Money, going out of style by Schreiber Zvi

Money, going out of style by Schreiber Zvi

Author:Schreiber, Zvi
Language: eng
Format: epub
Publisher: Zedess Publishing
Published: 2021-08-11T16:00:00+00:00


Monetary stimulus

Georgina reconvenes her council. “Milton has ruled out fiscal stimulus. What do we do now?”

Barbara clears her throat. “Your central banker is sitting right here. Fred should walk back to the mint and start printing money. Having more cash will help people feel wealthier and spend more. More cash will also increase available credit.”

“Barbara, economic activity is down. Prices are easing downwards. Don’t we need less cash when there are fewer transactions and lower prices? Won’t more cash just create pointless price inflation?”

“Not necessarily,” says Barbara. “Yes, economic activity is down. But there has been a big decrease in bank money, as my bank, and the other banks, tighten up credit. So I’m not sure we have too much money. Fred can print money and push interest rates down. It might cause a bit of inflation, but lower interest rates will discourage superfluous savings and encourage investment, while the extra cash will encourage spending.”

Milton sighs loudly. “You still don’t get it, do you? Perhaps injecting money into the economy will have a short-term positive effect. With more cash around, businesses might sense that they can sell their wares at a higher price and may be tempted to hire people and increase supply. But soon enough, everyone will expect prices to increase. As soon as the price increase is expected, the effect will dissipate. Then we just have price inflation without any benefit. What will you do then—print even more money and inflate prices still further? That’s insane. Any positive effect from a boost in money supply will be very short-lived. So, once again, Georgina, let the economy fix itself.”

Bill in this chapter of our story is actually a nod to William Phillips.

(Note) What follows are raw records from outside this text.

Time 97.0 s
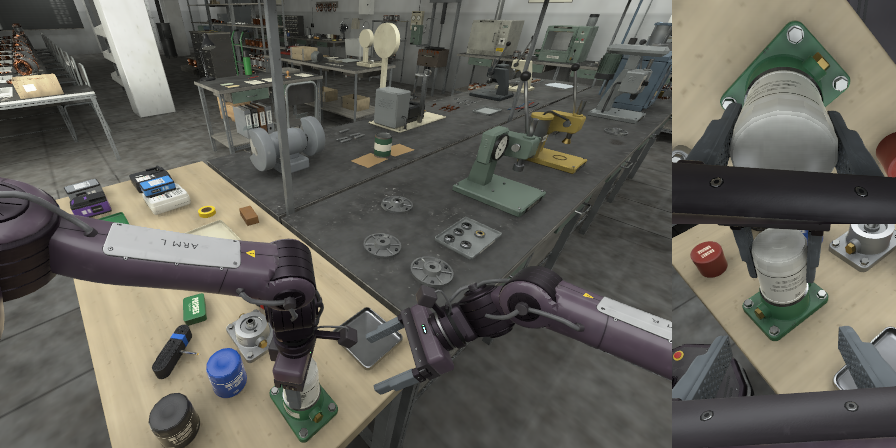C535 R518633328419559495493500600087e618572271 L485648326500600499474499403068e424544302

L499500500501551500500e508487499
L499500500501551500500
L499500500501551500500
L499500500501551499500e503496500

In the 1960s, Phillips discovered the eponymous Phillips curve,[51] according to which there is always a tradeoff between inflation and unemployment. The thinking was that printing money increases inflation, but it can also trigger spending and reduce unemployment. For some years, this idea was highly influential, and people believed there was an inherent tradeoff between unemployment and inflation.

It was again Milton Friedman, and Edmund Phelps, who attacked this idea.[52] Printing money and increasing inflation, they argued, won’t reduce unemployment if the inflation is expected. True, an unexpected increase in money supply may encourage spending and production, and reduce unemployment in the short term, as businesses are temporarily fooled into thinking they can sell their goods for an increased price. But this effect will only last until inflation expectations catch up.

In effect, they were arguing for the long-term neutrality of money. If you increase the money supply, eventually prices inflate. And from the perspective of the real economy, you are back to where you started―more money and higher prices but nothing real has changed.

Friedman was arguing on theoretical grounds, but over time the empirical evidence backed him up. There is no long-term tradeoff between unemployment and inflation. In the 1970s, the West suffered from stagflation—high inflation together with high unemployment. In the 1990s and 2000s, developed economies enjoyed low inflation together with low unemployment.